Write QPS (driver location updates)
- →1M drivers ÷ 5 sec interval = 200,000 location writes/sec
- →Each write: ~50 bytes (driver_id 8B + lat 8B + lng 8B + timestamp 8B + metadata ~18B)
- →Write bandwidth: 200K × 50B = 10 MB/sec — not the constraint
Read QPS (rider queries)
- →10M riders ÷ 10 sec interval = 1,000,000 reads/sec
- →Each query: find all drivers within, say, 2 km radius
- →This is a geospatial range query — expensive on a standard DB at 1M QPS
In-Memory Footprint
- →Only the current location per driver needs to be hot (latest update, not history)
- →1M drivers × 50 bytes = 50 MB — fits trivially in Redis
- →Redis GEO commands support geospatial indexing — this is the natural fit
Example 5: Rate Limiter at Scale
Design a rate limiter for an API platform: 100M users, limit of 1,000 requests/user/hour.
100M users. 1,000 req/user/hour limit. 10% of users are active at any time.
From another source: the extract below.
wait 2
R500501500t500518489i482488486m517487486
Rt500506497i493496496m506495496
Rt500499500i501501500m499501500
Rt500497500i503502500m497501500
Each rate limit check adds at most 1 ms to request latency.
Peak QPS to the Rate Limiter
- →10M active users × 1,000 req/hr ÷ 3,600 sec/hr = ~2.8M checks/sec
- →Peak (users burst at start of hour): ~8–10M checks/sec
State per User
- →Sliding window counter: user_id (8B) + count (4B) + window_start (8B) ≈ 20 bytes/user
- →100M users × 20 bytes = 2 GB total state
- →Fits in a single large Redis node — but 10M QPS does not
Redis Sharding Need
- →Redis single-threaded: ~100K–500K simple ops/sec per node
- →10M checks/sec ÷ 300K ops/node = ~33 Redis nodes minimum
- →Shard by user_id hash → each node handles ~3M users, ~300K ops/sec
The Estimation Process in 5 Steps
Use the same structure for any new problem:
| Step | What to Do | Watch Out For |
|---|---|---|
| 1. State assumptions | Write down the numbers you are assuming: DAU, data size, request frequency. Do this first. Do not calculate first and assume second. | Assuming too-round numbers that are off by 10x from reality |
| 2. Derive QPS | Convert daily/monthly numbers to per-second. Separate read and write QPS. Calculate peak as 2–3× average. | Forgetting that peak load ≠ average load. Systems sized for average will fail at peak. |
| 3. Derive storage | Estimate bytes per record. Multiply by record count. Apply retention period. Add replication factor (typically 3×). | Forgetting replication. A 1 TB dataset stored 3× is 3 TB. |
| 4. Compare to system limits | Look up (or recall from Appendix A) the throughput limit of the storage system you are considering. Is your QPS within that limit? | Comparing to the theoretical max, not the safe operational limit (~70% of max). |
| 5. Draw the design conclusion | The numbers tell you: do you need a cache? Do you need sharding? Do you need a queue? Does a single machine work? Make the architecture follow the math, not the other way around. | Designing the architecture first and then selectively using numbers to justify it. |
Estimating storage and forgetting bandwidth — or estimating bandwidth and forgetting IOPS. A system that fits the storage budget can still fail if the I/O pattern requires 10× more IOPS than the storage tier supports. Always check both dimensions.